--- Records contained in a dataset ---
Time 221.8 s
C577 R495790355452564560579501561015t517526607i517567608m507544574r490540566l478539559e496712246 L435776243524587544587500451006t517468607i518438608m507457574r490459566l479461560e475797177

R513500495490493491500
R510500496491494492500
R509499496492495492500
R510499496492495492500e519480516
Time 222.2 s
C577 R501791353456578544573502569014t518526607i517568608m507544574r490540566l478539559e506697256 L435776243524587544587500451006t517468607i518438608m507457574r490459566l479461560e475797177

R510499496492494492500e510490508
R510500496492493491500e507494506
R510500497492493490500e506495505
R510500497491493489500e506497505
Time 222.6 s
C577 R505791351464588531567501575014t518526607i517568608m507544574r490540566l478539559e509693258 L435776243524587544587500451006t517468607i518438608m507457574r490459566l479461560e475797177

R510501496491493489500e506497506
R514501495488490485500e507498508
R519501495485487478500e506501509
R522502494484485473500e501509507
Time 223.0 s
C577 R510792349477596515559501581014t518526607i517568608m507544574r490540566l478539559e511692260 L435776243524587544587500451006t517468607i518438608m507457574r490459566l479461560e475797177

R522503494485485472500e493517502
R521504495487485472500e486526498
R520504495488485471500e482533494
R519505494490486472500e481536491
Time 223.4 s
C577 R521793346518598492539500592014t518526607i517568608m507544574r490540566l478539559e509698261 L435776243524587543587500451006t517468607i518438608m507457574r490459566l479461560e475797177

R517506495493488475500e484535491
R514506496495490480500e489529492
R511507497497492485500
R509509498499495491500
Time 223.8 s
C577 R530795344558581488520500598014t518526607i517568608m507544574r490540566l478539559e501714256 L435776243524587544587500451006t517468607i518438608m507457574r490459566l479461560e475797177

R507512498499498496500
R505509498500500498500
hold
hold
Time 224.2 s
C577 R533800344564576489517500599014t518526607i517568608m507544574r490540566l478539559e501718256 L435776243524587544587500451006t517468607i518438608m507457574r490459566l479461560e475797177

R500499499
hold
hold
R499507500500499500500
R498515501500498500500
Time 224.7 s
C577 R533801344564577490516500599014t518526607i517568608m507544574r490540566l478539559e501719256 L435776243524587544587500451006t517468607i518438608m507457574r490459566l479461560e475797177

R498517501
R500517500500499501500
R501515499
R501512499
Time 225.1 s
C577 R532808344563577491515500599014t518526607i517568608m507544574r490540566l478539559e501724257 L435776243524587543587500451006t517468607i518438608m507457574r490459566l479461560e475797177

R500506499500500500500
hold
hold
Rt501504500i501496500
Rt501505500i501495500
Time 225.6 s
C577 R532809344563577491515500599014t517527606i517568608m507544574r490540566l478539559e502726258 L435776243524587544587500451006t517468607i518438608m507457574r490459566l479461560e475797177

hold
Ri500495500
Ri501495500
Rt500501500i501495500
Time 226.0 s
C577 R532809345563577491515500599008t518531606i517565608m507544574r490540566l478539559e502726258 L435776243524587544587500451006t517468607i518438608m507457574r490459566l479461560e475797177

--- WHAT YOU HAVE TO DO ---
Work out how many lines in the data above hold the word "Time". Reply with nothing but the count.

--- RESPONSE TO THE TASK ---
11